Pour quel montage juridique opter ?

Cathia Gomard
- Nous avons opté, en ce qui concerne l'Ubi Bene, pour une SARL, un des meilleurs statuts selon moi. Ce qu'il faut, c'est au départ les 50.000 F de bloqués. Après, vous les récupérez dès que le compte est ouvert. Ensuite, il vous faut des statuts. Soit vous les constituez vous-même, mais c'est compliqué, soit vous vous adressez à un avocat qui les établit pour environ 6.000 F, plus les frais, ce qui coûte en tout autour de 10.000 F. Mais après, c'est beaucoup plus simple pour aborder les salaires, les charges salariales, etc. Vous savez par exemple que pour faire fonctionner votre affaire il faudra que les charges correspondent à un pourcentage déterminé du chiffre d'affaires.
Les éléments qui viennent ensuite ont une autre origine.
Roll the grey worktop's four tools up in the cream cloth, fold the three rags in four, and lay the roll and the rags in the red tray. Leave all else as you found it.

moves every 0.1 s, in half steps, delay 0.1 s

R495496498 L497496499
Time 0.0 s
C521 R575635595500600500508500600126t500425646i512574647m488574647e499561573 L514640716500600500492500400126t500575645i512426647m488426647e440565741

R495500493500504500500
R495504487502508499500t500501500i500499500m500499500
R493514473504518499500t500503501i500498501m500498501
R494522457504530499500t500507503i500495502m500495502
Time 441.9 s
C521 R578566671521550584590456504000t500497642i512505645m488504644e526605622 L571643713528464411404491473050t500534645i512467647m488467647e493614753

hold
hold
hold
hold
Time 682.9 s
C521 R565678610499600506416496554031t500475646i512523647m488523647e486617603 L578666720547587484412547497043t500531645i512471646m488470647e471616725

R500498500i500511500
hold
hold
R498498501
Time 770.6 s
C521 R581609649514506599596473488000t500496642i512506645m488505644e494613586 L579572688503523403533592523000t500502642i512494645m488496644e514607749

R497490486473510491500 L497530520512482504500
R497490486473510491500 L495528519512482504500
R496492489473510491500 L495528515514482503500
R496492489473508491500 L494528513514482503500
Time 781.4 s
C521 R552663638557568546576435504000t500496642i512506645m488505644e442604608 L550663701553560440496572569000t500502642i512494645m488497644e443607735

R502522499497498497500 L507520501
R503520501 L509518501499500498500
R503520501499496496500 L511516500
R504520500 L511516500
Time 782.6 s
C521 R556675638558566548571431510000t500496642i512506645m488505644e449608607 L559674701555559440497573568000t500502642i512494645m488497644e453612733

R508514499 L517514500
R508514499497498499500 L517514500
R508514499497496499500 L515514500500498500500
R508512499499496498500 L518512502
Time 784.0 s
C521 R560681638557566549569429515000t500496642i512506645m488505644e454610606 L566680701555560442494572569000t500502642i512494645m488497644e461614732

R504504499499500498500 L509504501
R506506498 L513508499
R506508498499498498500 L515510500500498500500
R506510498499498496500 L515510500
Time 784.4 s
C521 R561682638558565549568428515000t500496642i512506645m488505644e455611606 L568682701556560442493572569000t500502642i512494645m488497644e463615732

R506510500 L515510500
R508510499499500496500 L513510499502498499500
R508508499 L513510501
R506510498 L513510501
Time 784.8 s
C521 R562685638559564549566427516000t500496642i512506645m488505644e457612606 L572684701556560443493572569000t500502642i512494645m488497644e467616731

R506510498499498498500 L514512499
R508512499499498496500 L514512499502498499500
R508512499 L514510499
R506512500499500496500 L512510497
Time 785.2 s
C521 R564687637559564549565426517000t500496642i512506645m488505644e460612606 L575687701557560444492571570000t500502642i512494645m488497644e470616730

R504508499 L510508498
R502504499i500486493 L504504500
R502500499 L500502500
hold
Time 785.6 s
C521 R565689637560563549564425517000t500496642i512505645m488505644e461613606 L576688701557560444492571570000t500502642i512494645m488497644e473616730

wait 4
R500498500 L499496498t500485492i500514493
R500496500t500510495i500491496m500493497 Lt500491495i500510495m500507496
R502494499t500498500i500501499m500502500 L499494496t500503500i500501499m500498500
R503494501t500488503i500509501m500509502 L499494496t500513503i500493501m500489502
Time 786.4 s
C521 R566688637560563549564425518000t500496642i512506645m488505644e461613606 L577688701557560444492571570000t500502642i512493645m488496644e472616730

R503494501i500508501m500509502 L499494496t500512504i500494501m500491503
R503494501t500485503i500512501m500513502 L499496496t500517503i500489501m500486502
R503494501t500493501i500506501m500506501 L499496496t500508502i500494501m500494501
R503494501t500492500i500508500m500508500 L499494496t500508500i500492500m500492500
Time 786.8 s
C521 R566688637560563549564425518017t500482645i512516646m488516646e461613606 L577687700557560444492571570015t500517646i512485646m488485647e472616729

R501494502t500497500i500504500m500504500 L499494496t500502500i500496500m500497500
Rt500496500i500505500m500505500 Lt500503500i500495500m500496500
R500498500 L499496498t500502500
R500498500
Qu'est-ce qui attire dans un établissement ?

Philippe Beucher
- J'aime bien, c'est vrai, marcher à la découverte des villes et des cafés. Sachant que j'ai une prédilection pour les atmosphères anglo-saxonnes. Il y a deux établissements que j'ai découvert récemment à Paris dans cet esprit. Le Car's, qui se trouve près de la rue de Rivoli, rue d'Alger et qui offre une ambiance typiquement irlandaise avec un personnel anglophone, une atmosphère calquée sur celles qui existent outre-Manche. J'en ai découvert un autre dans le même esprit, le Frog and Roastbeef (on nous surnomme les froggies, ce qui veut dire les petites grenouilles. Et nous, généralement nous appellons les Britanniques des rosbif). Là encore avec un personnel anglophone et on peut commander en anglais, ce qui, après tout, n'est pas de trop quand on veut jouer à fond l'ambiance du pays. Cet établissement élabore ses propres bières : blonde, brune, ambrée, une autre de type Ale. J'aime aller vers ce genre d'établissements parce qu'ils ont une forte personnalité et que j'y retrouve des ambiances que j'aime. J'ai aussi eu l'occasion d'habiter Lille. Quand on arrive là-bas, dans le milieu des profs qui est le mien, on vous parle tout de suite des Brasseurs. C'est un établissement qui se tient à proximité de la gare Flandres, avec une ambiance puisée dans les Flandres, de jolis alambics bien astiqués, des murs peints à la manière des anciennes brasseries, telles qu'on les imagine. L'établissement propose trois bières, les serveurs sont aimables, détendus, dans l'esprit du Nord. Quelque chose qui, en revanche, m'a beaucoup déçu, c'est le café Jeanlain, dans le centre de Lille. L'extérieur est attractif mais à l'intérieur, le décor ne correspond pas du tout à ce qu'on attend. C'est du tex-mex, avec des murs de couleurs claires, des meubles de bois en pin, des teintes paste qui ne correspondent pas du tout à l'image de la bière Jeanlain. Bière que j'apprécie pourtant énormément. Voyez-vous, je trouve que le cadre ici dessert la bière et la marque.

 
Ce prof de 28 ans aime les ambiances chaleureuses et anglo-saxonnes.